Spoken language processing

Institute of Scientific and Industrial Research, Osaka University

Speech technologies has been greatly improved theses days based on the data-oriented methodology. Increased computation power enabled us to use large mount of data easily. The stochastic method such as HMM (Hidden Markov Model) provides us with more accurate speech recognition. The concatenation method using the wave dictionary synthesizes very clear artificial speech. Such progress has spread the research area over challenging application of speech technologies.

A spoken dialog system is one of the ultimate goals of speech research. This should be realized as integration of advanced spoken language technologies which include continuous speech recognition, language processing, dialog management, sentence generation, and speech synthesis. Although this goal is rather ambitious, we can expect it will be realized in the near future. As speech is the most natural and easy communication channel for human, interface systems between human and machine can be very friendly through spoken language. Spoken language processing is also the key technology of multi-media systems.

The major results in speech research obtained thus far in our lab include a speech recognition expert named SPREX which recognizes continuous speech by simulating the human way of feature parameter trajectory reading using knowledge base technology, a language processing subsystem for speech understanding named ASP which stands for ASsociation-based Parser, dialog management system named MASCOTS-I based on SR(Stimulus-Response)-plans and a speech synthesis system from concept representation. All these modules are being combined into a general speech interface system which is independent of the dialog domain. We are aiming at speech communication with various intelligent performance systems (IPS). Conventional architecture of spoken dialog system is often dependent on the domain, which makes it difficult to reuse its basic component of dialog management in other systems with different domains. In order to realize a portable speech interface, the dialog manager in our interface system is designed so as to use as less domain-dependent knowledge as possible.

Reports: 1992 - 1994

1. Dialog model

The dialog manager in our speech interface system has many useful functions.
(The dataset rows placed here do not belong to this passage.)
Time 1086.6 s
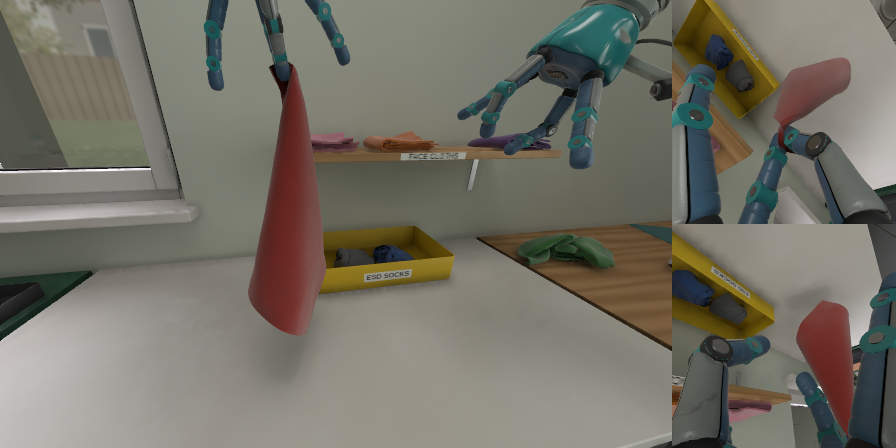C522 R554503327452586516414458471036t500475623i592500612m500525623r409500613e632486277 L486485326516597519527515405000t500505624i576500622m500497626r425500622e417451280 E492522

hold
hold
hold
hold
Predicting the next utterance provides semantic constraints which help spoken language recognition and extracting dialog information contributes to synthesis of natural spoken language. These functions can not be realized without the dialog model which is the most important concept for constructing spoken dialog systems.

There are in general at least two kinds of structures in dialog: one is the utterance pair and another is the discourse segment. We model these structures of a dialog by a plan architecture and a network model of topic transitions.

1.1 SR-plan

In a cooperative and goal-oriented dialog, a person usually replies when he/she is asked. We model this characteristic of a dialog as a sort of plan, called SR-plan. An SR-plan corresponds to an interaction composed of a stimulus (requirement) and a response to it.
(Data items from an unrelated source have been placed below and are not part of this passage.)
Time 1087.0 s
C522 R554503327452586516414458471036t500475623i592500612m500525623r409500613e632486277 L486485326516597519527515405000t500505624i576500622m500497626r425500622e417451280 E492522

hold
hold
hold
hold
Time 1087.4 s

We defined two types of SR-plans for a dialog between an Intelligent Performance System (IPS) on computer and a human user. One is the system SR-plan which deals with an interaction initiated by an IPS's stimulus followed by the user's response. The other is the user SR-plan for an interaction initiated by a user's stimulus followed by the IPS's response. We classified the SR-plans into 17 categories according to the types of interactions. A SR-plan basically consists of a sequence of a stimulus and a response. A system SR-plan and a user SR-plan can optionally contain an IPS's evaluation and a user's confirmation, respectively.

1.2 TPN

In general, we often begin a dialog with a rough topic and rarely changes the topic into a non-related one. The topic changes into a more elaborated one and often comes back to the previous topic explicitly or implicitly. A topic can be elaborated into limited topics only, called descendant topics. We believe that the relation between a topic and its descendant topics is independent of individual dialogs. Such a set of descendant topics is defined as a TP (topic packet). We propose a kind of network composed of some TPs linked each other in order to trace topics in a dialog. This network is named TPN (topic packet network).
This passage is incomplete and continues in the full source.